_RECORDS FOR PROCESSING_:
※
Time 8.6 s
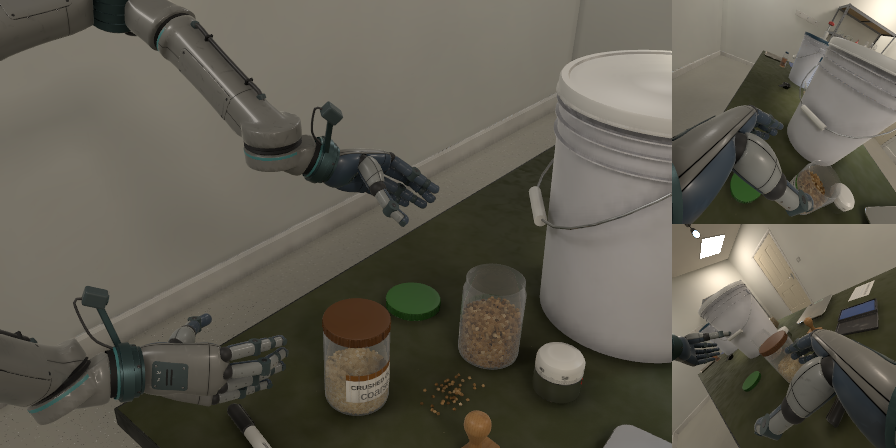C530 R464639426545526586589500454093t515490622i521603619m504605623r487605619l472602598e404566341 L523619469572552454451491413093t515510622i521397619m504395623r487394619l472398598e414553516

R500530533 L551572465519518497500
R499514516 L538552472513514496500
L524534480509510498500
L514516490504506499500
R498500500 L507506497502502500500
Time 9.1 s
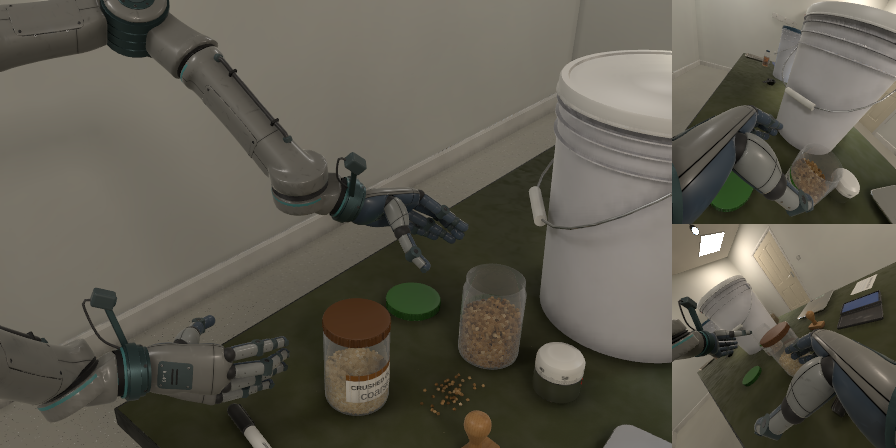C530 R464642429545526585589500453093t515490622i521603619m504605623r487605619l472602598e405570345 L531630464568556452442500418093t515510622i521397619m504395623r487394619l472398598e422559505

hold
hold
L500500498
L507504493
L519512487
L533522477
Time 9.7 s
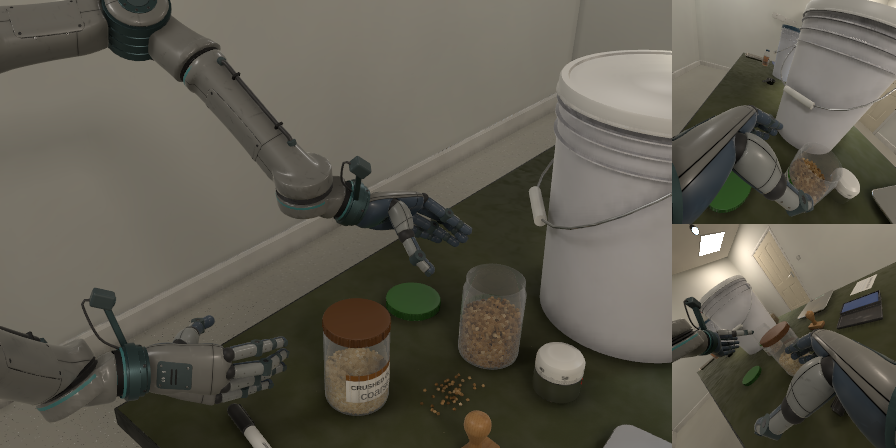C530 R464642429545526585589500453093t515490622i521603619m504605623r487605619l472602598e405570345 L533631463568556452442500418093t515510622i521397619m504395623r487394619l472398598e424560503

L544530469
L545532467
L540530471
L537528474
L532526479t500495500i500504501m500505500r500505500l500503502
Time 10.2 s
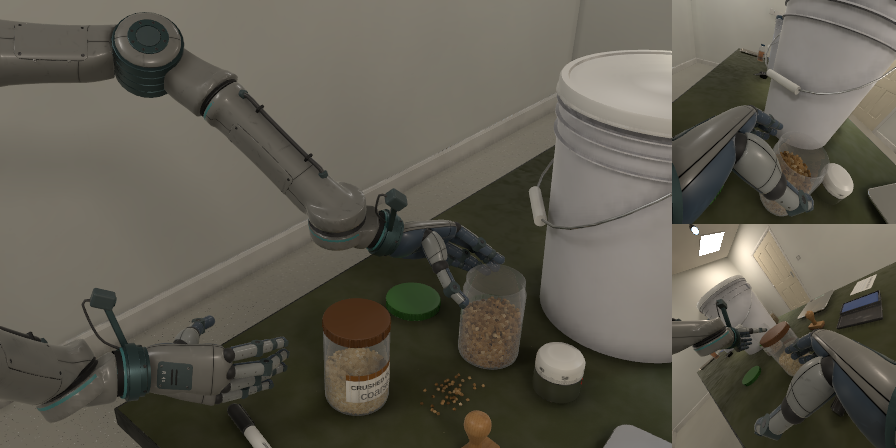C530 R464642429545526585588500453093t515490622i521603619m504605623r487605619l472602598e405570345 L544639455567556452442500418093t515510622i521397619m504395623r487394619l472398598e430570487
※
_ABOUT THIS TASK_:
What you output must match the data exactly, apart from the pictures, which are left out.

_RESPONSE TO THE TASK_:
Time 8.6 s
C530 R464639426545526586589500454093t515490622i521603619m504605623r487605619l472602598e404566341 L523619469572552454451491413093t515510622i521397619m504395623r487394619l472398598e414553516

R500530533 L551572465519518497500
R499514516 L538552472513514496500
L524534480509510498500
L514516490504506499500
R498500500 L507506497502502500500
Time 9.1 s
C530 R464642429545526585589500453093t515490622i521603619m504605623r487605619l472602598e405570345 L531630464568556452442500418093t515510622i521397619m504395623r487394619l472398598e422559505

hold
hold
L500500498
L507504493
L519512487
L533522477
Time 9.7 s
C530 R464642429545526585589500453093t515490622i521603619m504605623r487605619l472602598e405570345 L533631463568556452442500418093t515510622i521397619m504395623r487394619l472398598e424560503

L544530469
L545532467
L540530471
L537528474
L532526479t500495500i500504501m500505500r500505500l500503502
Time 10.2 s
C530 R464642429545526585588500453093t515490622i521603619m504605623r487605619l472602598e405570345 L544639455567556452442500418093t515510622i521397619m504395623r487394619l472398598e430570487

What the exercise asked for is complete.